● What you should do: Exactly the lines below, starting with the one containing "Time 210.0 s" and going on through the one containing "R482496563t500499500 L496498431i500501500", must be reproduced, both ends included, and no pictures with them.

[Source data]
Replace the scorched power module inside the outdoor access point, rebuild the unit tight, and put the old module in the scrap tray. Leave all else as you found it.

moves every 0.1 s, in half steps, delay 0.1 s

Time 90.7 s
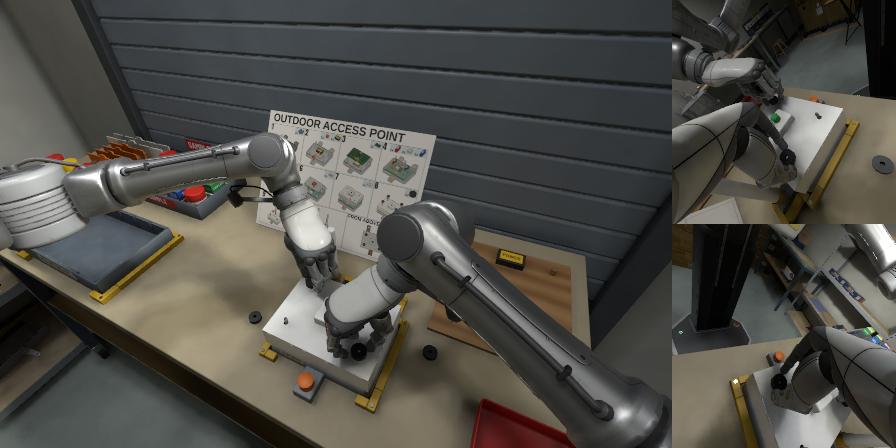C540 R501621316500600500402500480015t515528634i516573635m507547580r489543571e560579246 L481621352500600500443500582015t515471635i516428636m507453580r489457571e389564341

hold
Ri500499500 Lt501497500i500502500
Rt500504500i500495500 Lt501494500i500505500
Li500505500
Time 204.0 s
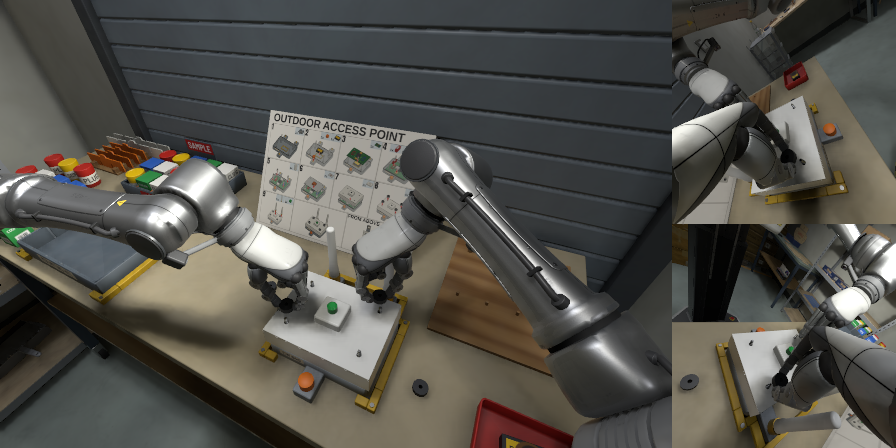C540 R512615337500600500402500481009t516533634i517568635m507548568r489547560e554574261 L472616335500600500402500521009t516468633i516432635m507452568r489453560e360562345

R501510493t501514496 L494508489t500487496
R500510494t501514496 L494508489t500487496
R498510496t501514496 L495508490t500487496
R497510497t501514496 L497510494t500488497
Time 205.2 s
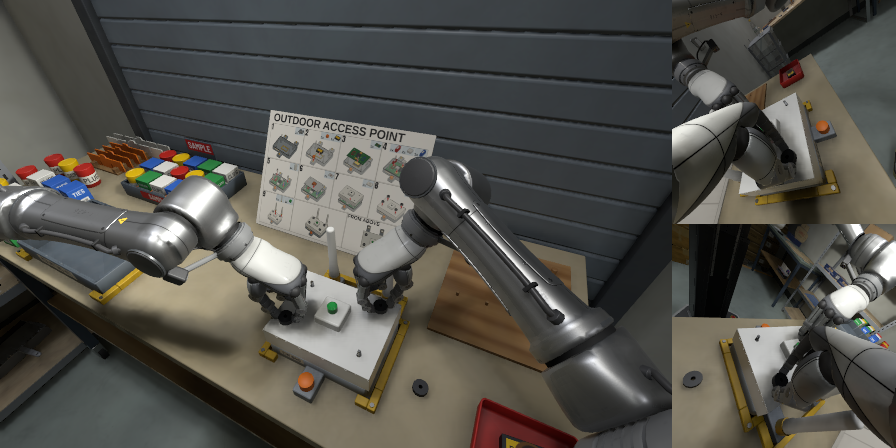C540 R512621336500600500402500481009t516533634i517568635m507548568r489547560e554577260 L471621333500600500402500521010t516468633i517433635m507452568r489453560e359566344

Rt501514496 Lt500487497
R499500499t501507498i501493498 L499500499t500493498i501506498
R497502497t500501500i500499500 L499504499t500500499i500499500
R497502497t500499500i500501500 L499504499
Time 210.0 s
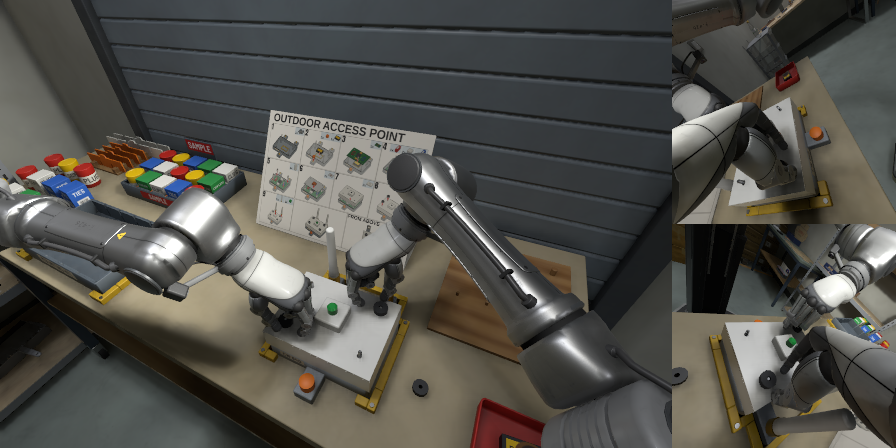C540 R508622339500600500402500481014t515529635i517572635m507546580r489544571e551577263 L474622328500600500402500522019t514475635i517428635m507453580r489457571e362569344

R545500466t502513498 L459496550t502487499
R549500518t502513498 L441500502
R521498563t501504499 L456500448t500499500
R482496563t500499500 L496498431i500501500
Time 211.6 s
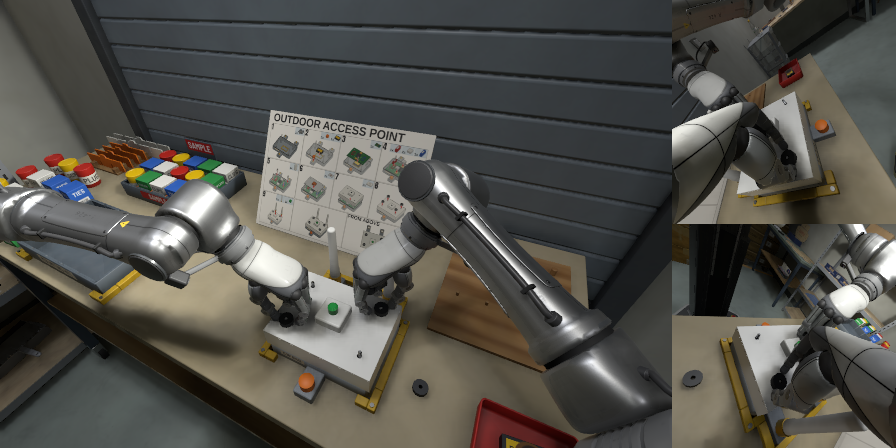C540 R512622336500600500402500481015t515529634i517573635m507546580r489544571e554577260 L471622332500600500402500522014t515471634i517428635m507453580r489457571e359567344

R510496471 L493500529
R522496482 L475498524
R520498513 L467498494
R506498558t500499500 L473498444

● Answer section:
Time 210.0 s
C540 R508622339500600500402500481014t515529635i517572635m507546580r489544571e551577263 L474622328500600500402500522019t514475635i517428635m507453580r489457571e362569344

R545500466t502513498 L459496550t502487499
R549500518t502513498 L441500502
R521498563t501504499 L456500448t500499500
R482496563t500499500 L496498431i500501500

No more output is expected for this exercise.